WASHINGTON (Reuters) – U.S. single-family homebuilding raced to a more than 13-year high in September, cementing the housing market’s status as the star of the economic recovery amid record-low mortgage rates and a migration to the suburbs and low-density areas in search of more room for home offices and schooling.
The report from the Commerce Department on Tuesday also showed building permits and housing completions scaling levels last seen in 2007. That could help to ease an acute shortage of homes for sale, which has fueled house price inflation.
The data reinforced expectations that the economy rebounded sharply in the third quarter after suffering its deepest contraction in at least 73 years in the second quarter. But the recovery from the COVID-19 recession has entered a period of uncertainty, with fiscal stimulus depleted.
“It appears the strength in housing is being driven by the first-time home buyer coming off the sidelines and taking advantage of historically low mortgage rates along with the opportunity to purchase a home in a location they might not otherwise consider outside of the current work-from-home environment,” said Scott Volling, principal at PwC in Atlanta.
Single-family homebuilding, the largest share of the housing market, jumped 8.5% to a seasonally adjusted annual rate of 1.108 million units last month, the highest level since June 2007. That offset a 16.3% decline in starts for the volatile multi-family segment to a pace of 307,000 units.
Overall, housing starts increased 1.9% to a rate of 1.415 million units last month. Groundbreaking activity rose in the West, South and Northeast, but fell in the Midwest.
Economists polled by Reuters had forecast starts increasing to a rate of 1.457 million units in September.
Homebuilding advanced 11.1% year-on-year, with single-family starts surging 22.3%. Further gains in single-family home construction are likely, with building permits shooting up 7.8% to a rate of 1.119 million units last month, the highest level since March 2007.
Builders are taking advantage of the strong demand, lean inventories and low mortgage rates to ramp-up construction. A survey on Monday showed confidence among single-family homebuilders hit a record high in October.
But builders said constructing affordable homes was becoming increasingly challenging because “shortages of lots, labor, lumber and other key building materials are lengthening construction times.”
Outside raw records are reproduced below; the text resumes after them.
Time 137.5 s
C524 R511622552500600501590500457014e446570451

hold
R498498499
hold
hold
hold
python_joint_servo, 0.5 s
The PHLX housing index was trading higher, outperforming a broadly firmer U.S. stock market. The dollar dipped versus a basket of currencies. U.S. Treasury prices fell.
BRIGHT SPOT
The housing market has been a bright spot in the economy despite 25.3 million people being on unemployment benefits. Unemployment has disproportionately affected low-wage workers, who are typically young and renters. The 30-year fixed mortgage rate is around an average of 2.81%, according to data from mortgage finance agency Freddie Mac.
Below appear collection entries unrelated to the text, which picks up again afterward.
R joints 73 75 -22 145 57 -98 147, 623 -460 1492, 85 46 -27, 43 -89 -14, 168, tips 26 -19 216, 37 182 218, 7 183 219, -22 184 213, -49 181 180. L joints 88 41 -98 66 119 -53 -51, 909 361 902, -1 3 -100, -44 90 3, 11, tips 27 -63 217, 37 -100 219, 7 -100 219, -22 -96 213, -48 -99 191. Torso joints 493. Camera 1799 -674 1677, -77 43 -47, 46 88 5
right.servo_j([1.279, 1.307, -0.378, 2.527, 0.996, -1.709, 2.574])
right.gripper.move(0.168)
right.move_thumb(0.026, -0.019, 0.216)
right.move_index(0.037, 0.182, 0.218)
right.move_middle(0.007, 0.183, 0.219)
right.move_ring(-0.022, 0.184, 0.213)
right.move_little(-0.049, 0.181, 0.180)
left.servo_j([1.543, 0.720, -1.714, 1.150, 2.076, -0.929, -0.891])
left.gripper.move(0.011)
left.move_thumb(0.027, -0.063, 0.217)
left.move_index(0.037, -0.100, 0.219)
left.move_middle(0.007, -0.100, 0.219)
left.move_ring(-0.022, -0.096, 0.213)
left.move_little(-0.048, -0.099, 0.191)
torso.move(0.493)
The Commerce Department report suggested a swift turnaround in the housing market in the third quarter after an unprecedented collapse in the April-June quarter. Data last week showed an acceleration in retail sales in September.
Growth estimates for the July-September quarter are as high as a 35.2% annualized rate, which would recoup roughly two-thirds of the output lost because of the coronavirus.
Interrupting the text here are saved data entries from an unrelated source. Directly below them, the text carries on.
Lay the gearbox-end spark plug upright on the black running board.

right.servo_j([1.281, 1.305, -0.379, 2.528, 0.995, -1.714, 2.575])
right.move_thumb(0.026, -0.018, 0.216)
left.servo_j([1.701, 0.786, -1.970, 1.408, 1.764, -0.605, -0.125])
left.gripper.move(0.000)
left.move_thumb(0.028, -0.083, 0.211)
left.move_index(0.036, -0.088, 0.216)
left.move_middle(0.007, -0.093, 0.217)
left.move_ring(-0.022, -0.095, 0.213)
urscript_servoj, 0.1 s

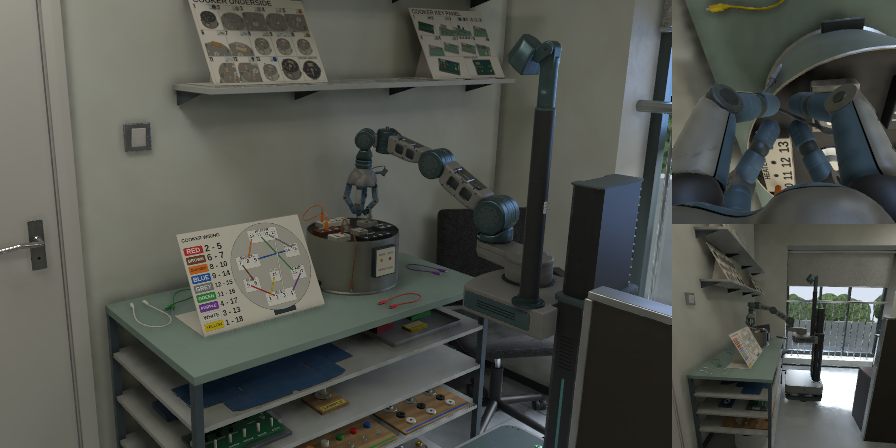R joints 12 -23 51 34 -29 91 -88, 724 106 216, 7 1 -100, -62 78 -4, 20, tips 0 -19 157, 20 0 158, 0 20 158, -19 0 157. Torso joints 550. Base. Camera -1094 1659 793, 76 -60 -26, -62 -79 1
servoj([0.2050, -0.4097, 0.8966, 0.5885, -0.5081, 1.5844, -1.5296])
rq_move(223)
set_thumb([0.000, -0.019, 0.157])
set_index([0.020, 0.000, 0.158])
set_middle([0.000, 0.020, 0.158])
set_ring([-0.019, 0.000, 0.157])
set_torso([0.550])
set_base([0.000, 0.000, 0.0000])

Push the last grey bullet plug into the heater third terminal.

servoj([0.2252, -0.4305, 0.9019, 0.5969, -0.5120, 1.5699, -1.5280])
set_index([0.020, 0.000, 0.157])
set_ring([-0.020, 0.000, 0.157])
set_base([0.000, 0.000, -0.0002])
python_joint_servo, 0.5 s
The economy contracted at a 31.4% pace in the second quarter, the deepest decline since the government started keeping records in 1947. With government money gone, growth estimates for the fourth quarter have been slashed to as low as a 3% rate from above a 10% pace.
“We expect some moderation in the pace of housing starts in the fourth quarter as a resurgence in COVID-19 cases, a slow recovery and a weak labor market take a toll on the resilient housing sector,” said Nancy Vanden Houten, lead economist at Oxford Economics in New York. “However, in the immediate term, the risk may be for further upside surprises.”
Overall permits for future homebuilding increased 5.2% to a rate of 1.553 million units in September, the highest since March 2007. Multi-family building permits slipped 0.9% to a rate of 434,000 units.
“The relative strength of single-family construction compared to multifamily units could partly reflect a shift in housing demand away from multifamily structures in more densely populated cities and towards single-family units in suburbs and less populated areas,” said Veronica Clark, an economist at Citigroup in New York. “This trend would also be consistent with softer rents but resilient house prices recently.”
Housing completions vaulted 15.3% to a rate of 1.413 million units last month, the highest since August 2007. Realtors estimate that housing starts and completion rates need to be in a range of 1.5 million to 1.6 million units per month to close the inventory gap. The stock of housing under construction was unchanged at a rate of 1.209 million units.
“We expect housing starts for the year to total around 1.4 million units,” said David Berson, chief economist at Nationwide in Columbus, Ohio. “This is one of those very rare periods when starts will rise during a recession year.”